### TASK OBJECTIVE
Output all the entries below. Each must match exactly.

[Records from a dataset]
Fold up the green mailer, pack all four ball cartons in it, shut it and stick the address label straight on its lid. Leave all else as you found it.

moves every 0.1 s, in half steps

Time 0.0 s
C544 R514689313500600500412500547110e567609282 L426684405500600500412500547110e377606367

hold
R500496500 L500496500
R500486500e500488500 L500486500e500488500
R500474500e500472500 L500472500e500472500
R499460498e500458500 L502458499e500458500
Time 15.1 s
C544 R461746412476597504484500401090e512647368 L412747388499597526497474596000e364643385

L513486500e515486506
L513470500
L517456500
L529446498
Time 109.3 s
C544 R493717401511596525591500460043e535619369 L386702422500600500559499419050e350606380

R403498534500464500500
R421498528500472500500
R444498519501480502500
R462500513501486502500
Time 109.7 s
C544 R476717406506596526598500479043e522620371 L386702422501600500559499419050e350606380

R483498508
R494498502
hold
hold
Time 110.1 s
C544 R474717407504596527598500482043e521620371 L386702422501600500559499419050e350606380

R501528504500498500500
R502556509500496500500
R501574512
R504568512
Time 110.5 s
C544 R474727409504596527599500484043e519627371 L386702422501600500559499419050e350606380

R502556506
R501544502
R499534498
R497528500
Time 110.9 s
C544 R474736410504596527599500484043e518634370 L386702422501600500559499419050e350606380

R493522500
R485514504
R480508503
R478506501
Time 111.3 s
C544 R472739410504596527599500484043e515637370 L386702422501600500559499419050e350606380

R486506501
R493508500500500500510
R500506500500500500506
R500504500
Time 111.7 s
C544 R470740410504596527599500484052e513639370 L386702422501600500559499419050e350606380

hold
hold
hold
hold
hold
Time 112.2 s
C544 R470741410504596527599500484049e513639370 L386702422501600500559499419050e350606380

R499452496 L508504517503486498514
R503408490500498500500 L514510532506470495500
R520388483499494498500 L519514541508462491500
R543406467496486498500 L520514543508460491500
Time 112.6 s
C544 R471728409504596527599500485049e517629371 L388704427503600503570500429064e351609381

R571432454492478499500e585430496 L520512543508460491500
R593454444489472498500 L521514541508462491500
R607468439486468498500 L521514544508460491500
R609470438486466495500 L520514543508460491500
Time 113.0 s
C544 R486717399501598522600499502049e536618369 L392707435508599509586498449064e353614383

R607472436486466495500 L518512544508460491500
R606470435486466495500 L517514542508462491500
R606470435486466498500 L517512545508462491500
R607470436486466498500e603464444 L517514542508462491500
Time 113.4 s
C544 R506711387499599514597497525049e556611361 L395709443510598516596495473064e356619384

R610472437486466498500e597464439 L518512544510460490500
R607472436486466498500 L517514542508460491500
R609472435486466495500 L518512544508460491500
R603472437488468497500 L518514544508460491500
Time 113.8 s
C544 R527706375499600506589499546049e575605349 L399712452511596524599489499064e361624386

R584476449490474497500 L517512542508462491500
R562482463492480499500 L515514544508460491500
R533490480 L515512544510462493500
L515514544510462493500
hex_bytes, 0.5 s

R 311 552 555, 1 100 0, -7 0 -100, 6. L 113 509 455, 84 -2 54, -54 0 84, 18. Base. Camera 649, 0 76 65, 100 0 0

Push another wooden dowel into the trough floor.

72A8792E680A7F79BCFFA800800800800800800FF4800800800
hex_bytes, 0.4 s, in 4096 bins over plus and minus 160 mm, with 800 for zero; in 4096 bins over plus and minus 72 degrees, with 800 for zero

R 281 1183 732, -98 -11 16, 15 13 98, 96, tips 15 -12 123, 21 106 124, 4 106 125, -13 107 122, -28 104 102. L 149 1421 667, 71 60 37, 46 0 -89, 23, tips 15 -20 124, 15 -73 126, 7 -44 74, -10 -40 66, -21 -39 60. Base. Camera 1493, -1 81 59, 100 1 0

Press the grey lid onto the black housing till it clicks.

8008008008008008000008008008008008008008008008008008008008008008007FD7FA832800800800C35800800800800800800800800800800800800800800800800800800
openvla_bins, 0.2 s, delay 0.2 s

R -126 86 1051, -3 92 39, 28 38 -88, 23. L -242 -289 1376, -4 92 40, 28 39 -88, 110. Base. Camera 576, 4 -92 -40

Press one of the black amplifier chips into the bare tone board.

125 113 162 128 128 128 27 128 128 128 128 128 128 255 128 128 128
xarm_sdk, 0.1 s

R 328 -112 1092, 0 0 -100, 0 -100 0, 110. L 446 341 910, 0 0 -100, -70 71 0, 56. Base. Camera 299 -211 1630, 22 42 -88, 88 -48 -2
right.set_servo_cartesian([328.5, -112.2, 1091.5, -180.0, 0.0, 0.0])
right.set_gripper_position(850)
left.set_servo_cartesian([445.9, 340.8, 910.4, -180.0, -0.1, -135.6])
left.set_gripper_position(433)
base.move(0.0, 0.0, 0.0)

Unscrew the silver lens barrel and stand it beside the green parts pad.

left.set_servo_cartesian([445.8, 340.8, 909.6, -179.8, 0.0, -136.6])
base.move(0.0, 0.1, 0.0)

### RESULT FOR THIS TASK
Fold up the green mailer, pack all four ball cartons in it, shut it and stick the address label straight on its lid. Leave all else as you found it.

moves every 0.1 s, in half steps

Time 0.0 s
C544 R514689313500600500412500547110e567609282 L426684405500600500412500547110e377606367

hold
R500496500 L500496500
R500486500e500488500 L500486500e500488500
R500474500e500472500 L500472500e500472500
R499460498e500458500 L502458499e500458500
Time 15.1 s
C544 R461746412476597504484500401090e512647368 L412747388499597526497474596000e364643385

L513486500e515486506
L513470500
L517456500
L529446498
Time 109.3 s
C544 R493717401511596525591500460043e535619369 L386702422500600500559499419050e350606380

R403498534500464500500
R421498528500472500500
R444498519501480502500
R462500513501486502500
Time 109.7 s
C544 R476717406506596526598500479043e522620371 L386702422501600500559499419050e350606380

R483498508
R494498502
hold
hold
Time 110.1 s
C544 R474717407504596527598500482043e521620371 L386702422501600500559499419050e350606380

R501528504500498500500
R502556509500496500500
R501574512
R504568512
Time 110.5 s
C544 R474727409504596527599500484043e519627371 L386702422501600500559499419050e350606380

R502556506
R501544502
R499534498
R497528500
Time 110.9 s
C544 R474736410504596527599500484043e518634370 L386702422501600500559499419050e350606380

R493522500
R485514504
R480508503
R478506501
Time 111.3 s
C544 R472739410504596527599500484043e515637370 L386702422501600500559499419050e350606380

R486506501
R493508500500500500510
R500506500500500500506
R500504500
Time 111.7 s
C544 R470740410504596527599500484052e513639370 L386702422501600500559499419050e350606380

hold
hold
hold
hold
hold
Time 112.2 s
C544 R470741410504596527599500484049e513639370 L386702422501600500559499419050e350606380

R499452496 L508504517503486498514
R503408490500498500500 L514510532506470495500
R520388483499494498500 L519514541508462491500
R543406467496486498500 L520514543508460491500
Time 112.6 s
C544 R471728409504596527599500485049e517629371 L388704427503600503570500429064e351609381

R571432454492478499500e585430496 L520512543508460491500
R593454444489472498500 L521514541508462491500
R607468439486468498500 L521514544508460491500
R609470438486466495500 L520514543508460491500
Time 113.0 s
C544 R486717399501598522600499502049e536618369 L392707435508599509586498449064e353614383

R607472436486466495500 L518512544508460491500
R606470435486466495500 L517514542508462491500
R606470435486466498500 L517512545508462491500
R607470436486466498500e603464444 L517514542508462491500
Time 113.4 s
C544 R506711387499599514597497525049e556611361 L395709443510598516596495473064e356619384

R610472437486466498500e597464439 L518512544510460490500
R607472436486466498500 L517514542508460491500
R609472435486466495500 L518512544508460491500
R603472437488468497500 L518514544508460491500
Time 113.8 s
C544 R527706375499600506589499546049e575605349 L399712452511596524599489499064e361624386

R584476449490474497500 L517512542508462491500
R562482463492480499500 L515514544508460491500
R533490480 L515512544510462493500
L515514544510462493500
hex_bytes, 0.5 s

R 311 552 555, 1 100 0, -7 0 -100, 6. L 113 509 455, 84 -2 54, -54 0 84, 18. Base. Camera 649, 0 76 65, 100 0 0

Push another wooden dowel into the trough floor.

72A8792E680A7F79BCFFA800800800800800800FF4800800800
hex_bytes, 0.4 s, in 4096 bins over plus and minus 160 mm, with 800 for zero; in 4096 bins over plus and minus 72 degrees, with 800 for zero

R 281 1183 732, -98 -11 16, 15 13 98, 96, tips 15 -12 123, 21 106 124, 4 106 125, -13 107 122, -28 104 102. L 149 1421 667, 71 60 37, 46 0 -89, 23, tips 15 -20 124, 15 -73 126, 7 -44 74, -10 -40 66, -21 -39 60. Base. Camera 1493, -1 81 59, 100 1 0

Press the grey lid onto the black housing till it clicks.

8008008008008008000008008008008008008008008008008008008008008008007FD7FA832800800800C35800800800800800800800800800800800800800800800800800800
openvla_bins, 0.2 s, delay 0.2 s

R -126 86 1051, -3 92 39, 28 38 -88, 23. L -242 -289 1376, -4 92 40, 28 39 -88, 110. Base. Camera 576, 4 -92 -40

Press one of the black amplifier chips into the bare tone board.

125 113 162 128 128 128 27 128 128 128 128 128 128 255 128 128 128
xarm_sdk, 0.1 s

R 328 -112 1092, 0 0 -100, 0 -100 0, 110. L 446 341 910, 0 0 -100, -70 71 0, 56. Base. Camera 299 -211 1630, 22 42 -88, 88 -48 -2
right.set_servo_cartesian([328.5, -112.2, 1091.5, -180.0, 0.0, 0.0])
right.set_gripper_position(850)
left.set_servo_cartesian([445.9, 340.8, 910.4, -180.0, -0.1, -135.6])
left.set_gripper_position(433)
base.move(0.0, 0.0, 0.0)

Unscrew the silver lens barrel and stand it beside the green parts pad.

left.set_servo_cartesian([445.8, 340.8, 909.6, -179.8, 0.0, -136.6])
base.move(0.0, 0.1, 0.0)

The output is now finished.